Jumat, 01 April 2011

Starter's block.


It's been over two weeks since I finished Hampton Sides' true crime thriller Hellhound On His Trail, the story of the escaped convict James Earl Ray, who in 1968 killed Dr. Martin Luther King, Jr. in Memphis and eluded capture for about two months until apprehended in London, England by New Scotland Yard.

The thing is I've had a hard time starting this post. My goals are these.

1. Make it clear I liked the book very much.
2. Discuss several aspects of the book without giving the whole thing away.
3. Not to spend an entire day typing a blog entry as long as Dr. King's letter from a Birmingham jail.

I've gone through a lot of ideas about how to structure this. Let me list a few.

Compare and contrast with In Cold Blood. It's an obvious starting point. Like Capote's great "true crime novel", Sides follows a lot of threads. Of course he follows James Earl Ray, known for most of the book as Eric Stavro Galt, his main alias after escape from the Jefferson City penitentiary, also known as Jeff City, but he also tells the story of what King was doing before he was killed and what his organization did after the assassination. Sides also discusses the 1968 presidential run of George Wallace, the openly racist former governor of Alabama that Ray admired. But after the killer and the killed, the third main character that is never far away is the F.B.I., the agency tasked with catching the murderer of a man J. Edgar Hoover detested.

But comparing it to In Cold Blood would mean a lot of time writing about Capote's book, and like this book, if you pull on one thread, suddenly you've spent a few chapters discussing all the aspects.

The F.B.I. in war and peace. It's hard to remember just how much power J. Edgar Hoover wielded for how long a period a time now that he is gone and has become a figure openly mocked as either a latent homosexual by his defenders (if the species still exists) or a closeted practicing homosexual by his detractors, also known as right thinking Americans. For all his paranoia and other personal weaknesses, he was a tireless advocate for modern forensic science and turned the Federal Bureau of Investigation into one of the most effective law enforcement agencies in the world. Hoover hated King for two main reasons, only one of which was true. He hated King because he thought he was a communist and he hated him because he knew he was an adulterer. When Ray escaped Memphis after the murder, he was only able to do so by ditching the murder weapon and a lot of other incriminating evidence that would eventually cut through the thicket of aliases he used. He then became a federal fugitive and the case was under the jurisdiction of the F.B.I., an organization that hounded Dr. King relentlessly and hoped to send him into a depression that might turn suicidal. If the F.B.I. didn't catch the killer, there would be a large part of the public that would assume someone inside the agency did it.

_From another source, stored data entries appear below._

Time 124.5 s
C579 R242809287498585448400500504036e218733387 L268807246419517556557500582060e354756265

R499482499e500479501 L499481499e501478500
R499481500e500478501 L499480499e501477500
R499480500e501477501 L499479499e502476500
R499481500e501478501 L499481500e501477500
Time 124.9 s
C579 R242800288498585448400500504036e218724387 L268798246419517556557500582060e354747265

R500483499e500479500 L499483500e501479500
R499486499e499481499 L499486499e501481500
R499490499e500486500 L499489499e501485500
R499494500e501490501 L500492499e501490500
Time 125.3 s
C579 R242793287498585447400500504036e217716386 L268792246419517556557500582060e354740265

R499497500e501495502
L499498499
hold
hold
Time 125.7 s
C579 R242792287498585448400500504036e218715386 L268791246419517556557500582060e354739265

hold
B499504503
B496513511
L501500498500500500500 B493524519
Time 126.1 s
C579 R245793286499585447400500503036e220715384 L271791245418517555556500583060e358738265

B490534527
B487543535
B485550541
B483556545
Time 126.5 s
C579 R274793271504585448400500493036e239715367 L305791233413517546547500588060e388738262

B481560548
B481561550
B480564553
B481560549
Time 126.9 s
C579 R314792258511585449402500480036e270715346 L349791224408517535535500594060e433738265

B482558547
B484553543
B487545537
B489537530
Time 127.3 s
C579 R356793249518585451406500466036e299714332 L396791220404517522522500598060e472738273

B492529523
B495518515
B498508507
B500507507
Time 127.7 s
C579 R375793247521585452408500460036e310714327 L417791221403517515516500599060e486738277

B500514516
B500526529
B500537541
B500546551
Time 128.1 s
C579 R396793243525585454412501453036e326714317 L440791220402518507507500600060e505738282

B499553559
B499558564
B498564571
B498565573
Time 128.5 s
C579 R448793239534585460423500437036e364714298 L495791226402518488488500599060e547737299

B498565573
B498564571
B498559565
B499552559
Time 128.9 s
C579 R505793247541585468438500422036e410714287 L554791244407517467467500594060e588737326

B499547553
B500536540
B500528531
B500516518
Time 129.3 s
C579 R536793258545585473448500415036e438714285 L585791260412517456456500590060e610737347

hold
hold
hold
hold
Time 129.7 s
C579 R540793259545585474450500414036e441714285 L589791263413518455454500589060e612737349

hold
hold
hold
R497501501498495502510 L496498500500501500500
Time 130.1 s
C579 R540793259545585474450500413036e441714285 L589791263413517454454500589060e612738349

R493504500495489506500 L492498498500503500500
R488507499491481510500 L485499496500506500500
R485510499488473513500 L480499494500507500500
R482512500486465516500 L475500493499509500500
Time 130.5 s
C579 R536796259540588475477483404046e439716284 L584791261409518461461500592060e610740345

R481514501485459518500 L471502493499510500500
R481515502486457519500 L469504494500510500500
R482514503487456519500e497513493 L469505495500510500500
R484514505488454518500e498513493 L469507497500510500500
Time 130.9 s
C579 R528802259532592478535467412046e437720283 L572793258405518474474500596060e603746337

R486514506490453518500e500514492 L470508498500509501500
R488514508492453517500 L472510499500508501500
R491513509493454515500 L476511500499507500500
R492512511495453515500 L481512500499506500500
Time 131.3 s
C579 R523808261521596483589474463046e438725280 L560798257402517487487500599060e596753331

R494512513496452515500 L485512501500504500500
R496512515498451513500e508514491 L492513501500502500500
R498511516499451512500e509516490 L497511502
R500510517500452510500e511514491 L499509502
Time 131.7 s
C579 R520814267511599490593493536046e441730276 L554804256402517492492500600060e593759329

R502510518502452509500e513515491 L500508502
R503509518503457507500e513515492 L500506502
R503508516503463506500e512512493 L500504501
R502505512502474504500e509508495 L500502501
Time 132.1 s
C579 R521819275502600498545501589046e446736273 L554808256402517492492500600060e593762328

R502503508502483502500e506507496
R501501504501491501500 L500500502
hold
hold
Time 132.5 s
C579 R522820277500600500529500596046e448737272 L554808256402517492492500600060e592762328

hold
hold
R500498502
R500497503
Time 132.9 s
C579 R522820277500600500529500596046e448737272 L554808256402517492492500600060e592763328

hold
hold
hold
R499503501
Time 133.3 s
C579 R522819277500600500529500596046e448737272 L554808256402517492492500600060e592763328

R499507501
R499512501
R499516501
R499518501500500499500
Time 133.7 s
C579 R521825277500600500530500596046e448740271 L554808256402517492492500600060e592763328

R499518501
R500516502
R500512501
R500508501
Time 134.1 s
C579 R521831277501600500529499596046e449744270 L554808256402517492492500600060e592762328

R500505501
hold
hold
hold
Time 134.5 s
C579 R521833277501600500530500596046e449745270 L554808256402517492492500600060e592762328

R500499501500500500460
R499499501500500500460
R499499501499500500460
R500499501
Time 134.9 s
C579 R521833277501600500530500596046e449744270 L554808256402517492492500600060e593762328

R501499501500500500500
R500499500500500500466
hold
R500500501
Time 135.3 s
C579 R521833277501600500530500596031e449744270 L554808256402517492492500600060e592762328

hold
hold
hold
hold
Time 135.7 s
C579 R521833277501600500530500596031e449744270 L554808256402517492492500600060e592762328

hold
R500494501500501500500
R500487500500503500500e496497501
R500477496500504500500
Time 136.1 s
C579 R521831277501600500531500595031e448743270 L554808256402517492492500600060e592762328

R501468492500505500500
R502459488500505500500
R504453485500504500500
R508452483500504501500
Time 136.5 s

Sides' book shows both sides of the Bureau, the loyalty to a paranoid getting worse with age and a modern law enforcement agency with serious pride in their often immaculate work. The case is a real whodunit and getting to the truth through all the false leads and Ray's natural abilities to avoid detection with what now feel like Stone Age forensic tools makes for fascinating reading. They had good prints very early on, but back then it meant going through a database of millions of prints by hand. When the search determined that the suspect was likely an ex-con or escaped con, that cut the database from millions to tens of thousands, but the computers of those days would be no help at all in the search.

What to do with the conspiracies: American assassinations from the 1960s and conspiracies go together like red beans and rice, but Sides was not convinced by any of the conspiracy theories he read when doing his research. Ray did have money after he escaped, enough to pay cash for a used Mustang and travel to Mexico, Los Angeles and New Orleans before he started his hunt for King, but there is no evidence he held down a job during this time. Sides posits that he could have put money away from jobs he pulled before going to jail or saved money he made selling drugs in prison. From Sides' point of view, the most likely conspirators are Ray's brothers Johnny and Jerry, both of whom also had criminal records and antipathy towards blacks. One brother visited him at Jeff City the day before the future assassin made his escape.

So those were my ideas of how to write this thing and cobbling them together helped me get through it. Let me close by saying Hellhound On His Trail is a well-paced and well-researched book, better paced than this review most certainly. As long as a reader can accept a lack of conspiracy theories in such a story, this book will be enjoyable as well as informative.